“Our kids don’t have the kind of fun we had,” I’ve lamented
many a time. “The things we did would have made my mother’s skin crawl.”
Of course, that’s why my mother still has her skin. She
never knew.
Parties in unsuspecting parent’s houses, nighttime nature
walks in Morris Arboretum and road trips disguised as job interviews aside, I cringe
at some of the lesser, though so much more dangerous choices I made along the
way to adulthood.
I was somewhat of a chicken but I happened to be best
friends with Margaret, the boldest girl on Woods Road. To keep in her good
graces I regularly pretended to be braver than I really was. I was really,
really good at egging her on and really good at making her think I was all in
when all I really wanted was out.
A mile or so from our house was a big rock quarry that we
found fascinating for no other reason than it existed. We could cut through our
back yards, through Custis Woods and come out on the graveled shoulder of Willow
Grove Avenue. We’d trek down a few hundred yards and there, across from the
back door of Chick Orlando’s Tavern which we were years from entering, was the big,
deep quarry looming ahead.
Back in the 60s and early 70s, safety was something to be
scoffed at, not sued over. I don’t recall seeing one, but I’m sure there was a
fence around the quarry. We may have climbed it, but I suspect we walked right
through an open gate. The quarry was deep. Really, really deep. It was lined
with jagged, multi-colored rocks and way, way down were men working, with or without
safety helmets, drilling away and sending dust clouds up to the rim on which we
stood.
“Let’s trick them,” Margaret suggested. “Watch this.”
I played along, as I always did, pretending I thought it was
a good idea for her to take a step down into the quarry.
“Now scream!” she told me.
“No!” I bellowed obediently. “Don’t do it!”
Margaret started laughing as the workers on the other side
of the quarry raised their heads and looked over.
“Get out of there!” they yelled, flailing their arms. “You
crazy?”
Because of course, in those days, there was no such thing as
political correctness and it would never occur to the men that perhaps we were.
So, Margaret stepped back out of the quarry and the workmen
turned and went back to their jobs, shaking their heads muttering, “Kids these
days!”
I was done with our fun but Margaret wasn’t.
She did it again.
“No! Stop!” I yelled
again, this time kind of meaning it. “Don’t JUMP!”
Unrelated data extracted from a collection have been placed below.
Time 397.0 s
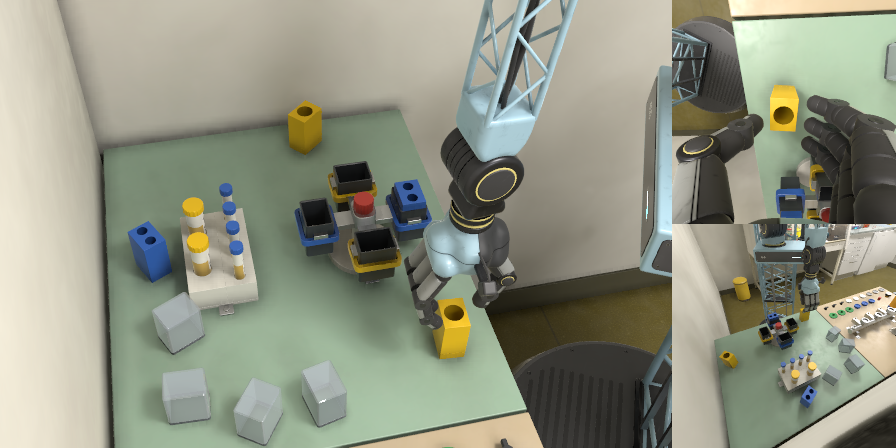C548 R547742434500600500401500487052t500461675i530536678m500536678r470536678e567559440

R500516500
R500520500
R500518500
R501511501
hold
And so began a cat-and-mouse game. The workers looked up and
Margaret stepped out. The workers went back to their work and Margaret took
another step down. And I played my role well, screaming with horror at the
impending doom of my partner in crime.
Until it all came to a screeching halt when a worker snuck
up behind us, shaking a stick, feet from our faces. Because of course, in those
days, he could actually hit us with a stick without going to jail. But he didn’t.
He just yelled.
“Get out of here! This isn’t a playground!”
The agility of adolescence allowed us to slither past the
red-faced workman and out the presumably open gate of the quarry. We ran as
fast as we could, hearts pounding, not for fear of what the man might do to us,
but because of the words he screamed the loudest.
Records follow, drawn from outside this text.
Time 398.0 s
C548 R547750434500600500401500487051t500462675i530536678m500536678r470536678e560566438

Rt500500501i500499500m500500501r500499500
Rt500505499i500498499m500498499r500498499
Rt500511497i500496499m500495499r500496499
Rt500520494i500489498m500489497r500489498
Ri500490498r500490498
“I’m going to tell your mothers!”
It didn’t occur to us that he had no idea who we were, where
we lived or that our mothers would even care. But the mere threat of a parent
finding out was enough to keep us out of the quarry for the rest of our lives.
My mother, who turned 90 years-old last month, winces when
we tell her these stories so many decades later. She swears she had absolutely
no idea that we were smoking cigarettes in the family station wagon, forging
her signature to get out of biology class and hiding cans of crab meat so she couldn’t
make that disgusting casserole for family dinner. She believes that we got
through our lives unscathed and unscarred.
And I guess to some degree, we have.
I just wonder what kind of stories I’ll hear when my kids
think I’m old enough to be able to handle them.
The picture on the top so much like my house and the neighborhood where I grew up. Did we all look the same back then? And btw, what is that girl on the far right wearing! (You look the same!). Love this post.